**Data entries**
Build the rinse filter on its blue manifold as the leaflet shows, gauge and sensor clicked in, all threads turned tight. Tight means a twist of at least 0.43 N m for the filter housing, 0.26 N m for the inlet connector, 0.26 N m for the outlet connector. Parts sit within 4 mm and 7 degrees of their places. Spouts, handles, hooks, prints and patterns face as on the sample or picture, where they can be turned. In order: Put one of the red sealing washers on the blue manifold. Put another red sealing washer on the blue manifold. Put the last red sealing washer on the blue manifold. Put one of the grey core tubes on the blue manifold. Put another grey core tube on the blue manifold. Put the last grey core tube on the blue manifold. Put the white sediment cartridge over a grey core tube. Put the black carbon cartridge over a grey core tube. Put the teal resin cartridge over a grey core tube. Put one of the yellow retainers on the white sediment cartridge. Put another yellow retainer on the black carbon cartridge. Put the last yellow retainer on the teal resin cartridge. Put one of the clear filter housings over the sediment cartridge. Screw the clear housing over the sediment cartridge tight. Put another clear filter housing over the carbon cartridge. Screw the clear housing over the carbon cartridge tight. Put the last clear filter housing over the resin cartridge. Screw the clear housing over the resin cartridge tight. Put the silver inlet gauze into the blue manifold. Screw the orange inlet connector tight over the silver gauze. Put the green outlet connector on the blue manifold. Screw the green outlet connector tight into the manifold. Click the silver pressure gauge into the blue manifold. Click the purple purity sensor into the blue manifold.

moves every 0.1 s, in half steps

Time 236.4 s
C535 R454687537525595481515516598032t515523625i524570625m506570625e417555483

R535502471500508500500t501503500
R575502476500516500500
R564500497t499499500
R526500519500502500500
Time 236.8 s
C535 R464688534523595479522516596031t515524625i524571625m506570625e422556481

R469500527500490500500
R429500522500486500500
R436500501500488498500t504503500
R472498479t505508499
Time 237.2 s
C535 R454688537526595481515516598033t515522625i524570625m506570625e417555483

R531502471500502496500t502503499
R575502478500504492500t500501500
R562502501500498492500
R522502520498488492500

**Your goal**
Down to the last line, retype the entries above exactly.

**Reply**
Build the rinse filter on its blue manifold as the leaflet shows, gauge and sensor clicked in, all threads turned tight. Tight means a twist of at least 0.43 N m for the filter housing, 0.26 N m for the inlet connector, 0.26 N m for the outlet connector. Parts sit within 4 mm and 7 degrees of their places. Spouts, handles, hooks, prints and patterns face as on the sample or picture, where they can be turned. In order: Put one of the red sealing washers on the blue manifold. Put another red sealing washer on the blue manifold. Put the last red sealing washer on the blue manifold. Put one of the grey core tubes on the blue manifold. Put another grey core tube on the blue manifold. Put the last grey core tube on the blue manifold. Put the white sediment cartridge over a grey core tube. Put the black carbon cartridge over a grey core tube. Put the teal resin cartridge over a grey core tube. Put one of the yellow retainers on the white sediment cartridge. Put another yellow retainer on the black carbon cartridge. Put the last yellow retainer on the teal resin cartridge. Put one of the clear filter housings over the sediment cartridge. Screw the clear housing over the sediment cartridge tight. Put another clear filter housing over the carbon cartridge. Screw the clear housing over the carbon cartridge tight. Put the last clear filter housing over the resin cartridge. Screw the clear housing over the resin cartridge tight. Put the silver inlet gauze into the blue manifold. Screw the orange inlet connector tight over the silver gauze. Put the green outlet connector on the blue manifold. Screw the green outlet connector tight into the manifold. Click the silver pressure gauge into the blue manifold. Click the purple purity sensor into the blue manifold.

moves every 0.1 s, in half steps

Time 236.4 s
C535 R454687537525595481515516598032t515523625i524570625m506570625e417555483

R535502471500508500500t501503500
R575502476500516500500
R564500497t499499500
R526500519500502500500
Time 236.8 s
C535 R464688534523595479522516596031t515524625i524571625m506570625e422556481

R469500527500490500500
R429500522500486500500
R436500501500488498500t504503500
R472498479t505508499
Time 237.2 s
C535 R454688537526595481515516598033t515522625i524570625m506570625e417555483

R531502471500502496500t502503499
R575502478500504492500t500501500
R562502501500498492500
R522502520498488492500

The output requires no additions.